蔡元培对北京大学的改革,实际上从他1916年12月26日大总统黎元洪让他就任北大校长的第一天就开始了。
那天,校工们排队在门口恭恭敬敬地向他行礼,他一反以前历任校长目中无人、不予理睬的惯例,脱下自己头上的礼帽、郑重其事地向校工们鞠躬了一回。这就使校工和学生们大为惊讶。
北京大学的前身是京师大学堂,创办于1898年,是戊戌维新运动的产物。学校初办时只有二馆速成科:仕学馆与师范馆,所收学生都是京官。京师大学堂有明文规定,只有京官才有资格人学,“凡京官五品以下八品以上,以及外官候选暨因事留京者,道员以下 ,教职以上,皆准应考入什学贡生、监等皆准应考入师范馆。”学制三至四年,毕业后可担任初级官吏或学堂教习。因而,学生入校根本不是为学习知识而来,为的毕业后做官,视为仕途之“终南捷径”。此外,也有把它作为镀金场所的,将它视为科举时代的翰林院。
辛亥革命后,官僚所特有的习性并没根除。当时学生到校上课,常有跟班听差,上课铃响,当差的便进房来,屈膝打扦:“请老爷上课。”在蔡元培出任校长前,学生对于专任的教员皆不太欢迎,稍为认真的教员就要遭学生反对。但他们对行政司法界的官吏来校兼课却特别欢迎。尽管这些兼课者时时请假,年年发旧讲义,学生也不觉得他们讨厌,因为有了这样的师生关系,毕业后方可引为奥援。

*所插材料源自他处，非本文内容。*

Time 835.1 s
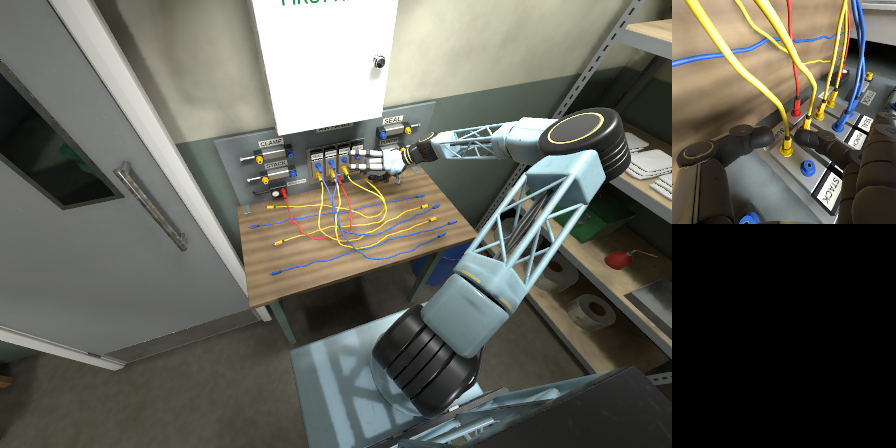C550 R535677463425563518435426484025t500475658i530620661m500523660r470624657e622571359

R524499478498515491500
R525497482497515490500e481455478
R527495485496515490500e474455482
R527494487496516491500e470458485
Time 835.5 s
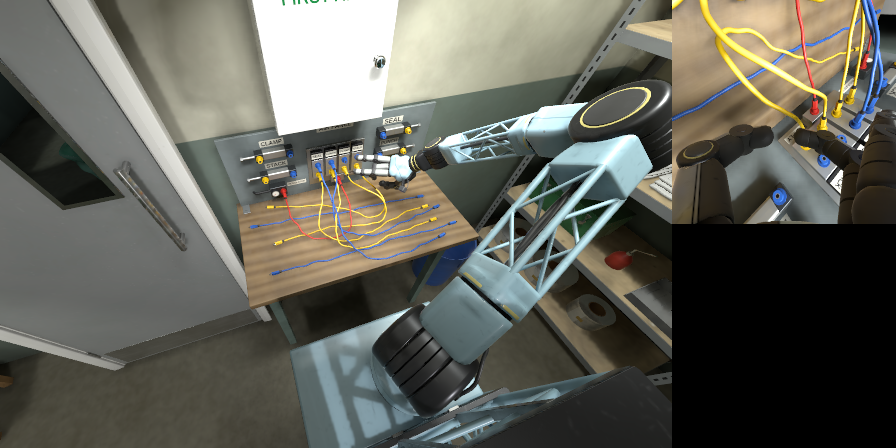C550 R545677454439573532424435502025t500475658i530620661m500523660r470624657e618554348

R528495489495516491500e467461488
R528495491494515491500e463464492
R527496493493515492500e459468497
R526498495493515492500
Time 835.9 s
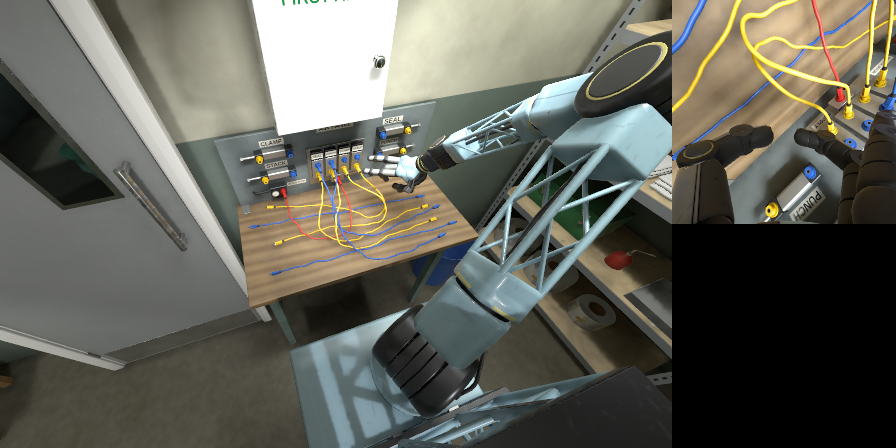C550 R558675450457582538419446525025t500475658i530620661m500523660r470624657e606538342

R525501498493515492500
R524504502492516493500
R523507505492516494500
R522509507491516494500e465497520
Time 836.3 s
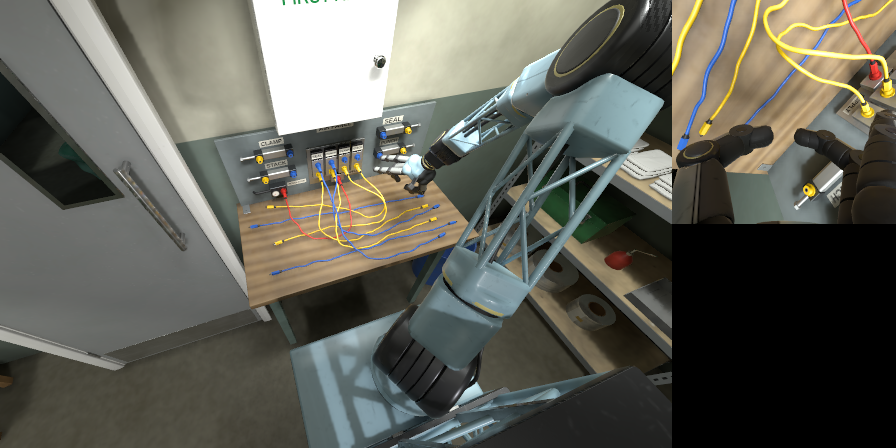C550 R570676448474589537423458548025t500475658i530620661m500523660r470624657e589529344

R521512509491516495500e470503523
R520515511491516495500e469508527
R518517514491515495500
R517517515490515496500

学生有此动机,所以除了应付一下考试外,对学术没有兴趣。另外,学校学风不正,必然校纪松驰,一些师生甚至涉足风月场中,致使学校清名大受玷污。民国初年,北京社会出入妓院“八大胡同”的人中,以参众两院人员及京师大学堂的师生为最多。有钱的学生,带听差、打麻将、吃花酒、捧名角,对读书毫无兴趣。那时在学生中还流行一种坏风气,就是“结十兄弟”,就是十个气味相投的学生结拜作兄弟,毕业后大家钻营作官,谁的官大,其他九人就到他手下当科长、当秘书,捞个一官半职:“有福同享。”这个官如果是向军阀或大官僚花钱买来的,那么钻营费由十人分摊。这样的学校哪能出人才?只能培养出一批贪官污吏!蔡元培先生来校之前,北大搞得乌烟瘴气,哪里像“最高学府”?北大之腐败,深为社会所菲薄。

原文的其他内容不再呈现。